Sob tais pressupostos, a pandemia denuncia o apagão educacional em que o país foi lançado. Apagão legitimado pela apatia social diante da precariedade educacional em curso. É quase inexistente o debate social sobre a precariedade da educação nacional, estadual e municipal. Há um silêncio ensurdecedor em torno da educação. É bem verdade que é preciso reconhecer que a opinião pública foi esquartejada pela gritaria e pela violência dos indivíduos nas redes sociais. A vociferação dos indivíduos nestas plataformas, para além do fato de serem desprovidas de bom senso, de racionalidade suficiente para interpretar demandas sociais, impede a conformação de uma opinião que possa ser compartilhada publicamente. No ambiente virtual é preciso levar vantagem em tudo.
Mas, também se apresenta e incomoda a significativa ausência dos professores no fomento ao debate social em torno das questões educacionais. Esta ausência demonstra a gravidade da situação, afinal o professor é acima de tudo um intelectual. É alguém que optou por uma profissão que demanda o exercício intelectual, o posicionamento, o discurso diante das mais variadas questões sociais em curso e, sobretudo no que concerne às questões educacionais. Mesmo que se considere que questões de interesse público demandam o posicionamento de qualquer cidadão comprometido com o espírito republicano, a participação do professor no debate educacional é fundamental na medida em que sua formação o habilita a ser referência teórica, discursiva e prática em torno da educação.

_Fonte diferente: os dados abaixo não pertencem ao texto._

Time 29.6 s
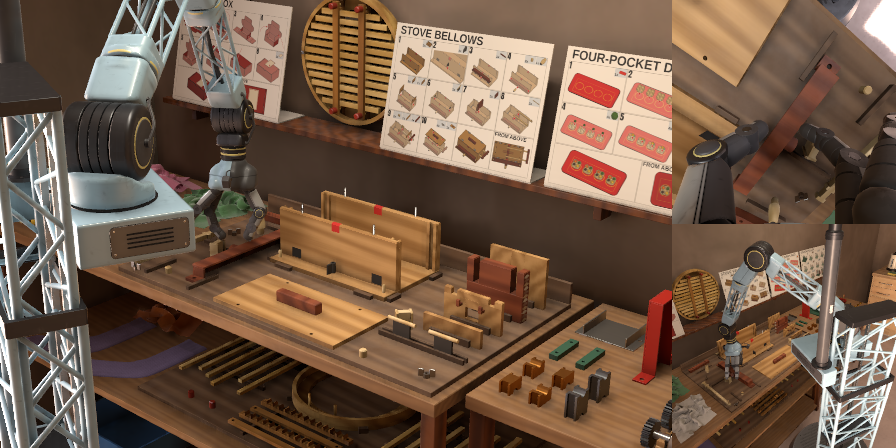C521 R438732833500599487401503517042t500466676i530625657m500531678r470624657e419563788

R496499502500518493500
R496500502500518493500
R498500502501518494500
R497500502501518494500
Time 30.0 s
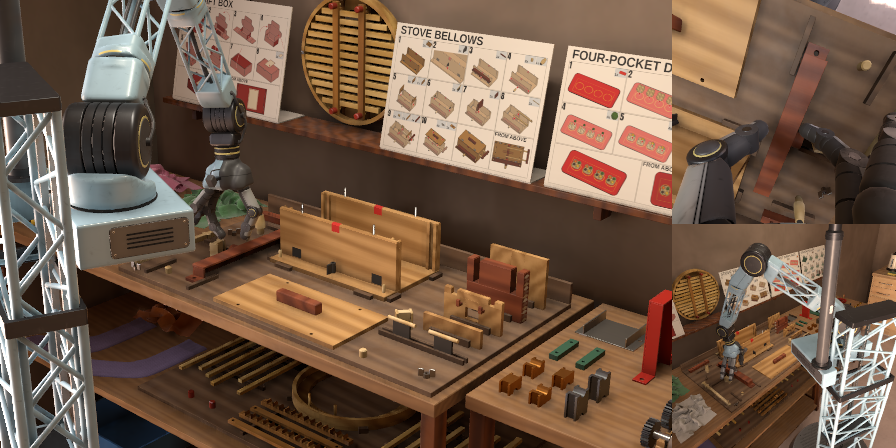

A pandemia nos encontrou debilitados, com baixa imunidade social e nos lançou na unidade de tratamento intensivo (UTI). Respiramos por aparelhos. Não falamos mais. Estamos desprovidos das condições vitais para o debate em torno das questões públicas, que poderiam ter nos permitido melhores estratégias de enfrentamento ao vírus. Estamos mudos diante da tragédia também educacional em curso. Estamos à mercê das portarias, dos decretos, das normativas governamentais que historicamente e, até pessoalmente em casos expressivos não demonstraram e não demonstram apreço pela educação. “Para quem não sabe para onde vai qualquer caminho serve” (Alice no país das maravilhas). A trajetória dos mais diversos povos ao longo da história de milênios demonstra de forma inequívoca, que os povos que se esmeraram na construção de propostas educacionais distintas alcançaram desenvolvimento civilizatório suficiente. Todo o resto é mediocridade, dor e sofrimento.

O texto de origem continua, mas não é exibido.